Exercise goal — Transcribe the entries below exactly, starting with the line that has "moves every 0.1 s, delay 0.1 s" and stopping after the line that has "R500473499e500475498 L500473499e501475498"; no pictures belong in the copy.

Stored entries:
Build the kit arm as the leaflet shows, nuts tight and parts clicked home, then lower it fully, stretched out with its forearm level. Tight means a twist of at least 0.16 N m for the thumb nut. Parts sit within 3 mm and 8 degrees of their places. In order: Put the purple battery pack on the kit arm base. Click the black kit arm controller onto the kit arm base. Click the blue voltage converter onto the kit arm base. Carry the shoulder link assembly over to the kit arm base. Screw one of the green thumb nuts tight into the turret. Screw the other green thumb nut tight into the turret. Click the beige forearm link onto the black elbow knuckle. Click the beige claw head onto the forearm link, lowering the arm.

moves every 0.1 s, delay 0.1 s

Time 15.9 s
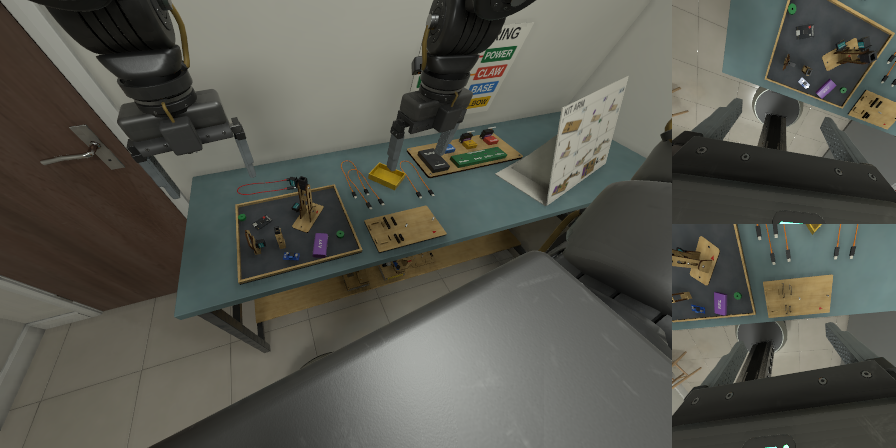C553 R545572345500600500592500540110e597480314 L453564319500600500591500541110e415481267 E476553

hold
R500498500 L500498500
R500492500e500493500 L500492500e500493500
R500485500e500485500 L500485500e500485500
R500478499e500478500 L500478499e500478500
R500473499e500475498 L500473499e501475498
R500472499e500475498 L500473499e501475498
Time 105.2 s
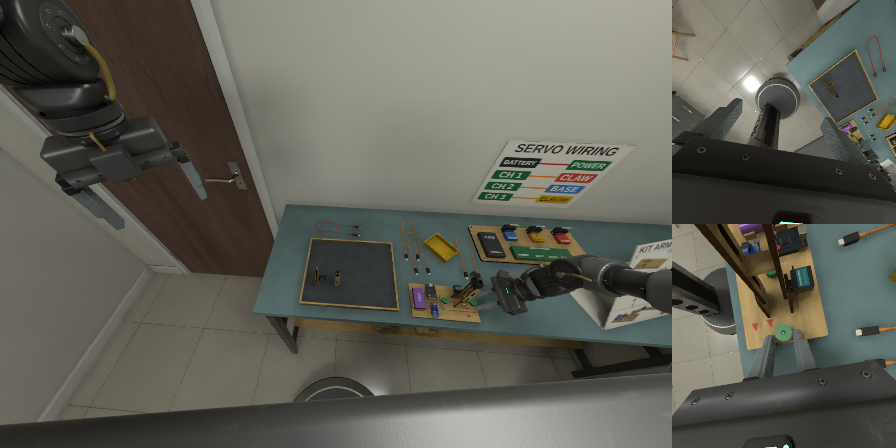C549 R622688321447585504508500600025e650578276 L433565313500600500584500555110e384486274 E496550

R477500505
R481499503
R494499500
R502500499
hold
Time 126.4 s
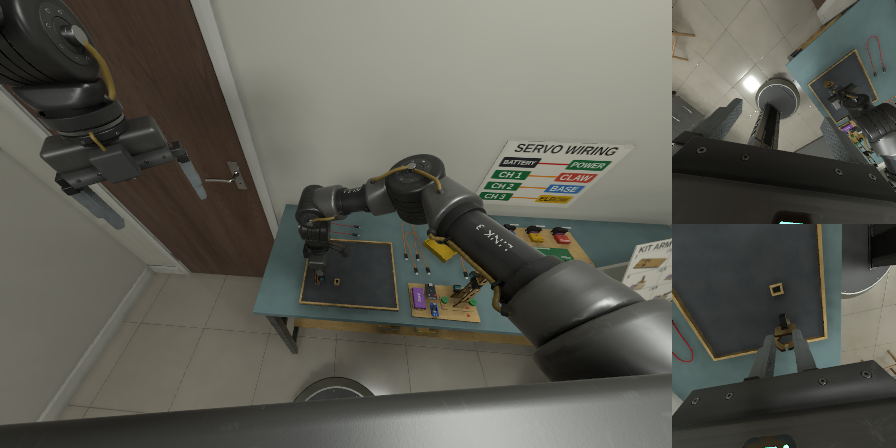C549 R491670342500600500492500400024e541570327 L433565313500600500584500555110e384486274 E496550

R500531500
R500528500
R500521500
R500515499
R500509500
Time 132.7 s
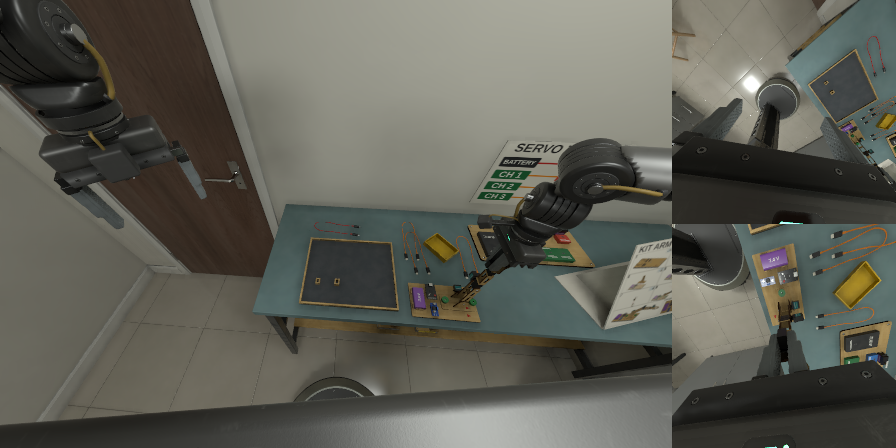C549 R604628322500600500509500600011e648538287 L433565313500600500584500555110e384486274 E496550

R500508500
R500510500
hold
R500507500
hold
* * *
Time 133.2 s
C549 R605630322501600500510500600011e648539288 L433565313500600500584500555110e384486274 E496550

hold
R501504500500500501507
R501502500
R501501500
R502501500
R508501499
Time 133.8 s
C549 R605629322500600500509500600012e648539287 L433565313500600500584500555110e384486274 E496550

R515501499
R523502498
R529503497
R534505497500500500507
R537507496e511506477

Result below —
moves every 0.1 s, delay 0.1 s

Time 15.9 s
C553 R545572345500600500592500540110e597480314 L453564319500600500591500541110e415481267 E476553

hold
R500498500 L500498500
R500492500e500493500 L500492500e500493500
R500485500e500485500 L500485500e500485500
R500478499e500478500 L500478499e500478500
R500473499e500475498 L500473499e501475498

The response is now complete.